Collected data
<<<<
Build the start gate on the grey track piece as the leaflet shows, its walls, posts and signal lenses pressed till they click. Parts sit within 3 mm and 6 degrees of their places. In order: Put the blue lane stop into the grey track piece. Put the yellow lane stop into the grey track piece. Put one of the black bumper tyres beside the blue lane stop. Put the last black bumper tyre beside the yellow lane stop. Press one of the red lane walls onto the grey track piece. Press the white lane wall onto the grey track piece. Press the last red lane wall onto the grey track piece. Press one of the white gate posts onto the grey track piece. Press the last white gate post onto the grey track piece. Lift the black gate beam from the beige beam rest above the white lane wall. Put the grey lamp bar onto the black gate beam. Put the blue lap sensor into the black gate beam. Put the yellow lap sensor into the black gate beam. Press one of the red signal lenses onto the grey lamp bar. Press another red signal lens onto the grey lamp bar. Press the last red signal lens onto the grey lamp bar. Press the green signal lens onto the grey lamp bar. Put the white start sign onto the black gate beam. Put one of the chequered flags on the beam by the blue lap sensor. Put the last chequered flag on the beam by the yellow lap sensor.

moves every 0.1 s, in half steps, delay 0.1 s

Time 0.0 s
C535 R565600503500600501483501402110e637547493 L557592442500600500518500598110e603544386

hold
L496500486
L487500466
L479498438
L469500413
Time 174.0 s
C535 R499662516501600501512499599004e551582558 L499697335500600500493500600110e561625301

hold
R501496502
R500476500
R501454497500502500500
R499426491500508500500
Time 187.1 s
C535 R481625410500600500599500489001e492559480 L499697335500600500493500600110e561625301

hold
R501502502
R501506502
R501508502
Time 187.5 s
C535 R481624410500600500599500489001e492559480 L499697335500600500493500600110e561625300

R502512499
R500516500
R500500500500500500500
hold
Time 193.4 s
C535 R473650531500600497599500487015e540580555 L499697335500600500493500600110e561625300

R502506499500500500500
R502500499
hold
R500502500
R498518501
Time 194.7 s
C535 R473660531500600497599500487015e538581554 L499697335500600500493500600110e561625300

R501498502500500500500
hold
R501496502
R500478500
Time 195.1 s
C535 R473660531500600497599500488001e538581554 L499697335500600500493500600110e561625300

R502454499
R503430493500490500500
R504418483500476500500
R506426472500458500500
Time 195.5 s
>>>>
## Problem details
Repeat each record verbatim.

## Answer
Build the start gate on the grey track piece as the leaflet shows, its walls, posts and signal lenses pressed till they click. Parts sit within 3 mm and 6 degrees of their places. In order: Put the blue lane stop into the grey track piece. Put the yellow lane stop into the grey track piece. Put one of the black bumper tyres beside the blue lane stop. Put the last black bumper tyre beside the yellow lane stop. Press one of the red lane walls onto the grey track piece. Press the white lane wall onto the grey track piece. Press the last red lane wall onto the grey track piece. Press one of the white gate posts onto the grey track piece. Press the last white gate post onto the grey track piece. Lift the black gate beam from the beige beam rest above the white lane wall. Put the grey lamp bar onto the black gate beam. Put the blue lap sensor into the black gate beam. Put the yellow lap sensor into the black gate beam. Press one of the red signal lenses onto the grey lamp bar. Press another red signal lens onto the grey lamp bar. Press the last red signal lens onto the grey lamp bar. Press the green signal lens onto the grey lamp bar. Put the white start sign onto the black gate beam. Put one of the chequered flags on the beam by the blue lap sensor. Put the last chequered flag on the beam by the yellow lap sensor.

moves every 0.1 s, in half steps, delay 0.1 s

Time 0.0 s
C535 R565600503500600501483501402110e637547493 L557592442500600500518500598110e603544386

hold
L496500486
L487500466
L479498438
L469500413
Time 174.0 s
C535 R499662516501600501512499599004e551582558 L499697335500600500493500600110e561625301

hold
R501496502
R500476500
R501454497500502500500
R499426491500508500500
Time 187.1 s
C535 R481625410500600500599500489001e492559480 L499697335500600500493500600110e561625301

hold
R501502502
R501506502
R501508502
Time 187.5 s
C535 R481624410500600500599500489001e492559480 L499697335500600500493500600110e561625300

R502512499
R500516500
R500500500500500500500
hold
Time 193.4 s
C535 R473650531500600497599500487015e540580555 L499697335500600500493500600110e561625300

R502506499500500500500
R502500499
hold
R500502500
R498518501
Time 194.7 s
C535 R473660531500600497599500487015e538581554 L499697335500600500493500600110e561625300

R501498502500500500500
hold
R501496502
R500478500
Time 195.1 s
C535 R473660531500600497599500488001e538581554 L499697335500600500493500600110e561625300

R502454499
R503430493500490500500
R504418483500476500500
R506426472500458500500
Time 195.5 s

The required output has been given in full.